Variation characteristics of horizontal wind speed around the embankment
To explore further the distribution of wind-sand flow field around the embankment and reveal the formation mechanism of embankment sand hazard with different wind angles, the change of wind speed at heights of 0.1, 0.3, and 0.5 m was analyzed. As shown in Figure 7, the velocity of airflow near the embankment decreased sharply, and the minimum wind speed at the windward slope foot increased with the decrease in wind angle. The minimum wind speeds at the height of 0.3 m with wind angles of 15°, 30°, 45°, 60°, 75°, and 90° were 5.09, 3.86, 2.70, 1.77, 1.50, and 1.02 m s−1, respectively, which were almost all lower than the threshold wind speed. Therefore, sand particles could easily accumulate on the windward slope. After the airflow reached the windward slope, the wind speed distribution became sharper along the slope, forming an acceleration zone at the slope shoulder and a deceleration zone at the lower area of the embankment top. When the airflow crossed the embankment and reached the leeward side, the wind speed declined sharply. The minimum wind speed at the foot of the leeward side also increased with the decrease in wind angle. The minimum wind speed at the height of 0.3 m with wind angles of 15°, 30°, 45°, 60°, 75°, and 90° were 10.16, 6.93, 3.33, 3.75, 2.67, and 1.98 m s−1, respectively. The wind speed on the leeward slope of the embankment with a wind angle of 15° decreased twice, and the minimum wind speed on the slope was smaller than the minimum wind speed at the foot of the slope. Under wind angles of 15° and 30°, the minimum wind speed at the foot of the leeward slope was greater than the threshold wind speed. Therefore, compared with embankments with other wind angles, sand particles did not easily to accumulate at the foot of the leeward side slope at wind angles of 15° and 30°. In conclusion, the smaller the wind angle, the smaller the variation range of wind speed along the embankment, which indicated that the influence of the embankment on wind-sand flow was smaller.

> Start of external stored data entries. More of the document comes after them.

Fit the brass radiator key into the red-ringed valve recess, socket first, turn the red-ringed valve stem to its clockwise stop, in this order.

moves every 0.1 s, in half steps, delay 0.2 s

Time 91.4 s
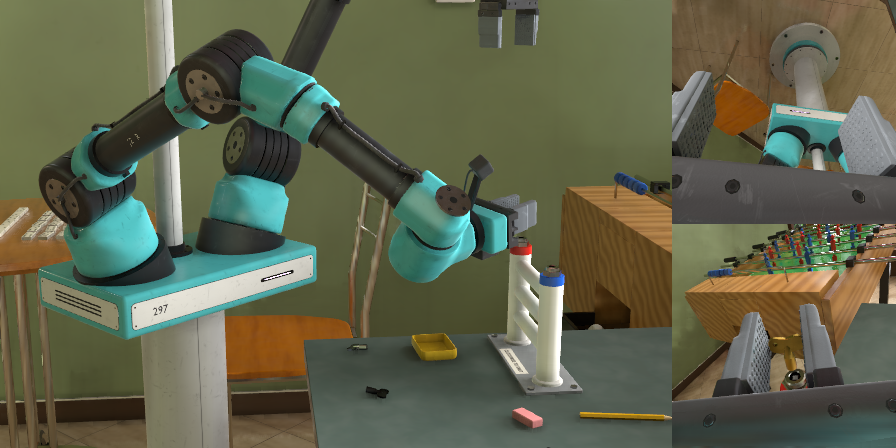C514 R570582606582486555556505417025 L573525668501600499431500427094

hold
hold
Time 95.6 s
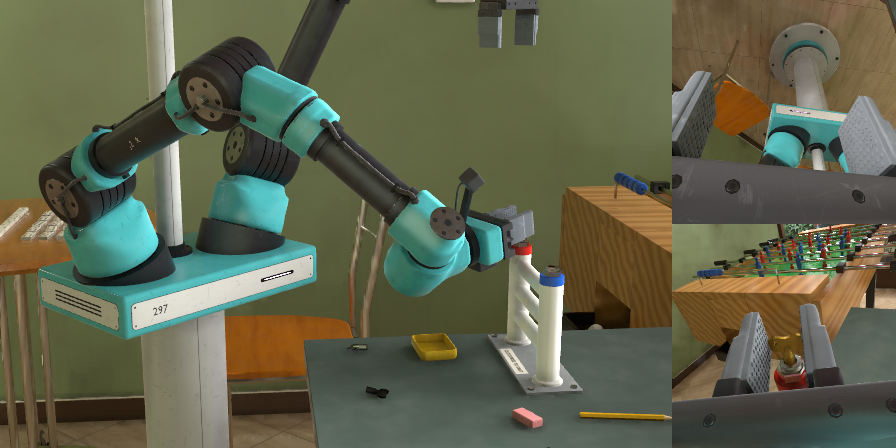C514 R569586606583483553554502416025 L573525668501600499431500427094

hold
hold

FIGURE 7. Horizontal velocity variation of six intersection angles between wind direction and embankment direction.
Characteristics of wind speed profile at different positions of the embankment
Figure 8 shows the curves of wind speed profile at the windward slope foot, windward slope shoulder, embankment center, leeward slope shoulder, and leeward slope foot with different wind angles. By comparing the wind speed profiles at the characteristic locations of the embankment with different wind angles, the change of flow field can be seen directly. The figure shows that under the same characteristic location, the variation trends of wind speed profiles at different wind angles were consistent. The wind speed near the surface at the windward slope foot increased with the decrease in wind angle. At about 9 m above the ground, the airflow tended to accelerate slowly with the increase in height. The greater the wind angle, the larger the air velocity. The airflow velocity of the windward slope shoulder, embankment center, and leeward slope shoulder increased remarkably within 5 m above the embankment. The air velocity then became stable after 10 m from the embankment surface and was similar at each wind angle. The air velocity reached the maximum at a certain height with the increase of height. The air velocity at this height increased with the increase of wind angle. The slope foot on the leeward side was the turbulent flow zone, and the change of the flow field was relatively complex. The air velocity considerably varied with different wind angles. The height of the turning point where the air velocity tended to be stable decreased with the decrease in wind angle. In conclusion, the airflow at the leeward slope foot of the embankment was greatly affected by the wind angle. The smaller the wind angle, the smaller the enhancement of airflow speed with height at the top of the embankment.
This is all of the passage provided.